3. The accused shall be caused, by lawful means and procedures, to appear before the magistrate, who shall deal with the matter and finalise it in accordance with s 78 and the other relevant provisions of the Criminal Procedure Act, and in the light of this judgment.


P COPPIN

JUDGE OF THE GAUTENG HIGH COURT


(SOUTH GAUTENG LOCAL DIVISION)


JOHANNESBURG

I agree:

B VALLY

JUDGE OF THE GAUTENG HIGH COURT


(SOUTH GAUTENG LOCAL DIVISION)


JOHANNESBURG



SUMMARY


CRIMINAL PROCEDURE-CULPABILITY- MENTAL ILLNESS OR INTELLECTUAL DEFECT- Making an order purportedly in terms of section 78(6)(a)(ii)(aa) of the Criminal Procedure Act ,51 of 1977, without finding the accused ‘not guilty’, as required by that section, is a material irregularity--making such an order before the accused has pleaded to the charge is , similarly irregular--the section requires the court to find the accused ‘not guilty’, implying that the charge must first have been put and pleaded to by the accused--allowing the state to adduce evidence to prove that the accused committed the act in question without the accused having pleaded to the charge is a material irregularity-- due to material irregularities the order purportedly made in terms of s78(6) and the relevant portion of the proceedings were set aside and the matter was remitted to the Magistrates’ Court in order for it to comply with the law and the applicable procedures.

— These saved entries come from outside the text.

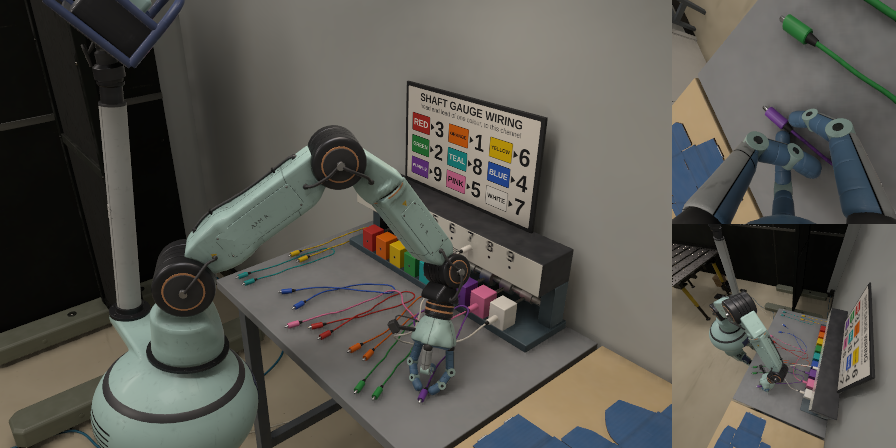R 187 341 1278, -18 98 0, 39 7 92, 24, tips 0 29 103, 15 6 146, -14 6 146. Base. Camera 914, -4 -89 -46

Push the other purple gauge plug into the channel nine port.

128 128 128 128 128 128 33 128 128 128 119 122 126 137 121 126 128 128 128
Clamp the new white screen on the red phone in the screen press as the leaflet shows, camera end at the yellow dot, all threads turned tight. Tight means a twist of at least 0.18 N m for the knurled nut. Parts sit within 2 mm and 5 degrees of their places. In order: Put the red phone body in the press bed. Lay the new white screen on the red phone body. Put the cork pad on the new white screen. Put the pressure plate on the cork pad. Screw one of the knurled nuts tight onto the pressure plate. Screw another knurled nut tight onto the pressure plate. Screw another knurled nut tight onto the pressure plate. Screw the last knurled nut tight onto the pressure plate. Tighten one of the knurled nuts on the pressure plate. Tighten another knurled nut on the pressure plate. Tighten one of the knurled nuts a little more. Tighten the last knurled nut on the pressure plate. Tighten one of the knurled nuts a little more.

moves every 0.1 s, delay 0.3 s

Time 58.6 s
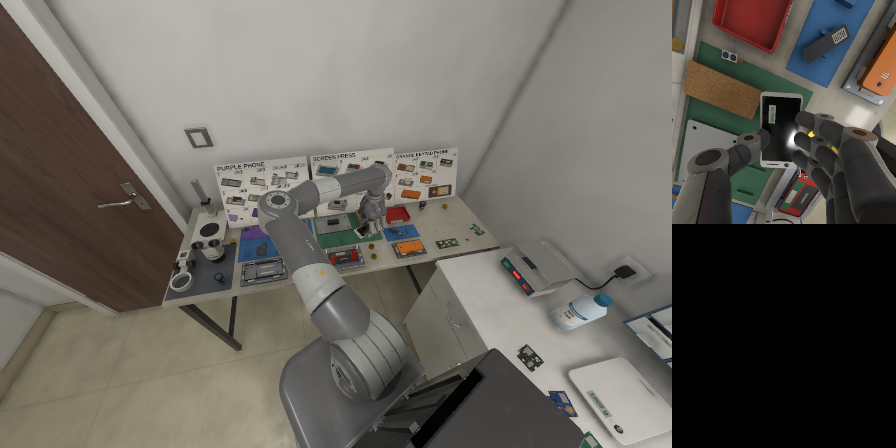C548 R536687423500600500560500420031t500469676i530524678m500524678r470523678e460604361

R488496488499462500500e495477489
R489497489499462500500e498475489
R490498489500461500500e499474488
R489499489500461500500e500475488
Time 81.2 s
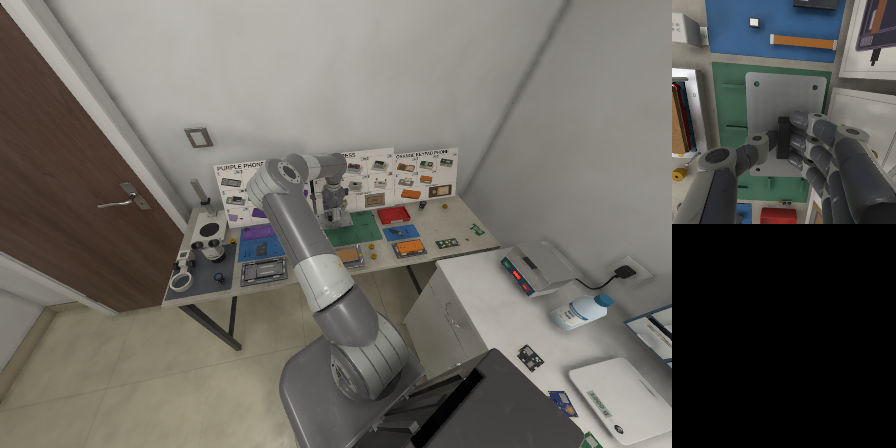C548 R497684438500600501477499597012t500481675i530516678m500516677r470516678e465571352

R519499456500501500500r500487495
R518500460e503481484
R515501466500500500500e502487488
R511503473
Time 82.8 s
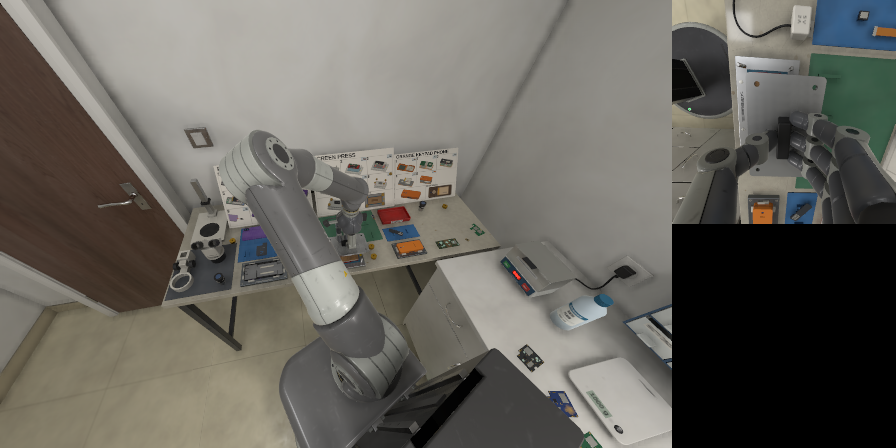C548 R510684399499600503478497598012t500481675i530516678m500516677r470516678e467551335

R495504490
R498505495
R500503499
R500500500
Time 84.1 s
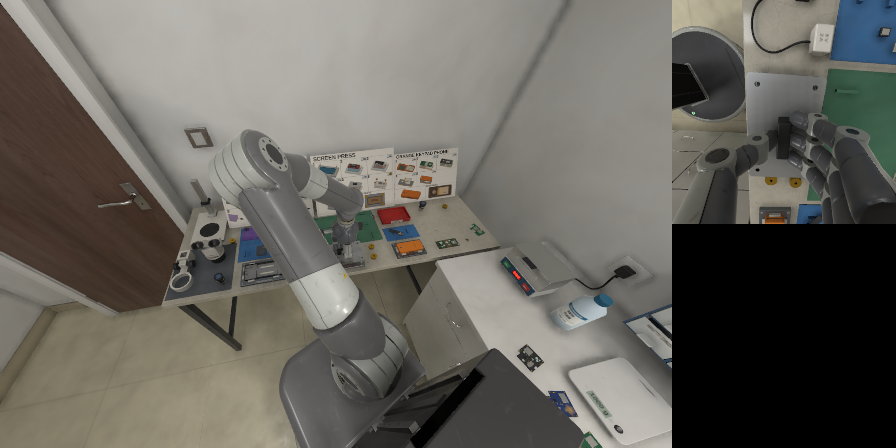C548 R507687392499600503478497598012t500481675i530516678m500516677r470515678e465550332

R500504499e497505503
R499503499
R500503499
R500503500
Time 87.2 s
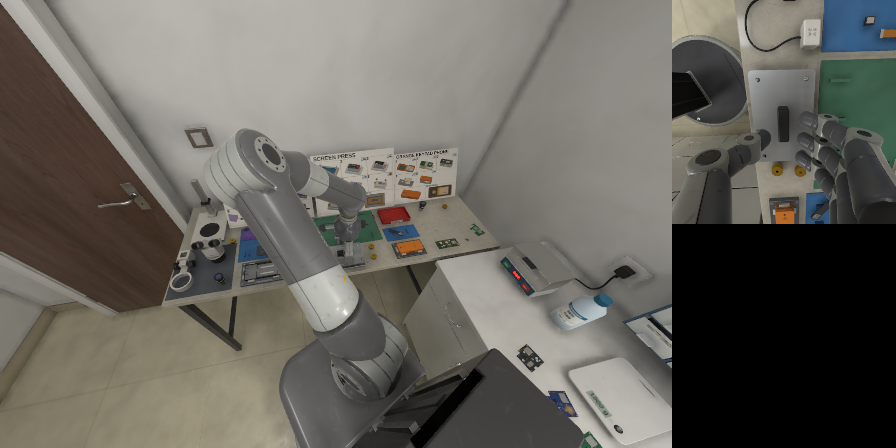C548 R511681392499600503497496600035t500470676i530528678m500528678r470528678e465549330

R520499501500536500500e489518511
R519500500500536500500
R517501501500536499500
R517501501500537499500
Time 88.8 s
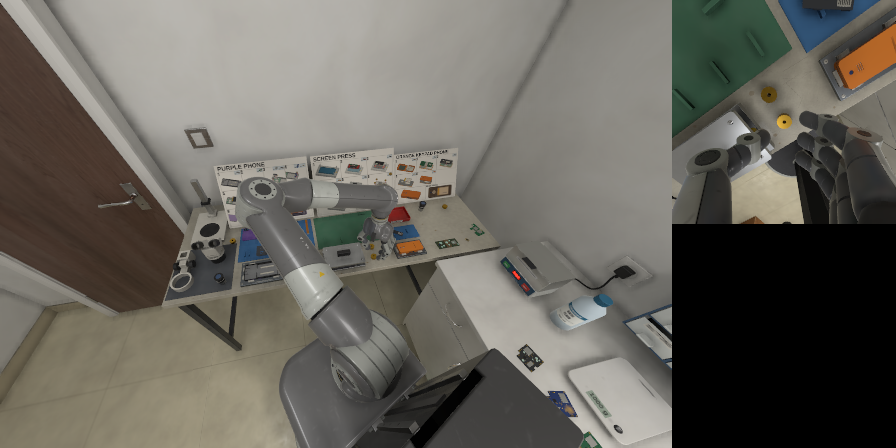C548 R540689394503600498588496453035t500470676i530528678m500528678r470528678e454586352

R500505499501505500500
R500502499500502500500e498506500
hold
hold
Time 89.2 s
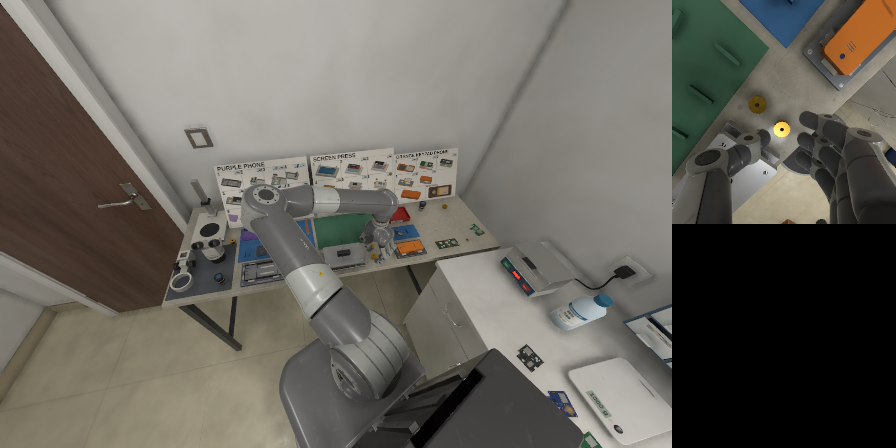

1 See further S v Mcbride 1979 (4) SA 313 (W) at 317G; S v Ramokoka [2006] ZAGPHC 37; 2006 (2) SACR 57 (W) and S v Magongo 1987 (3) SA 519 (A) at 521G-J.

2 See S v Zuma and others 2006 (2) SACR 69 (D&CLD) par[6] at 74.

3 See S v Zuma and others (supra) paras [6] and [7].

4 Compare the facts in the present case to the facts in S v Dewhurst 2012 (1) SACR 627 (ECP).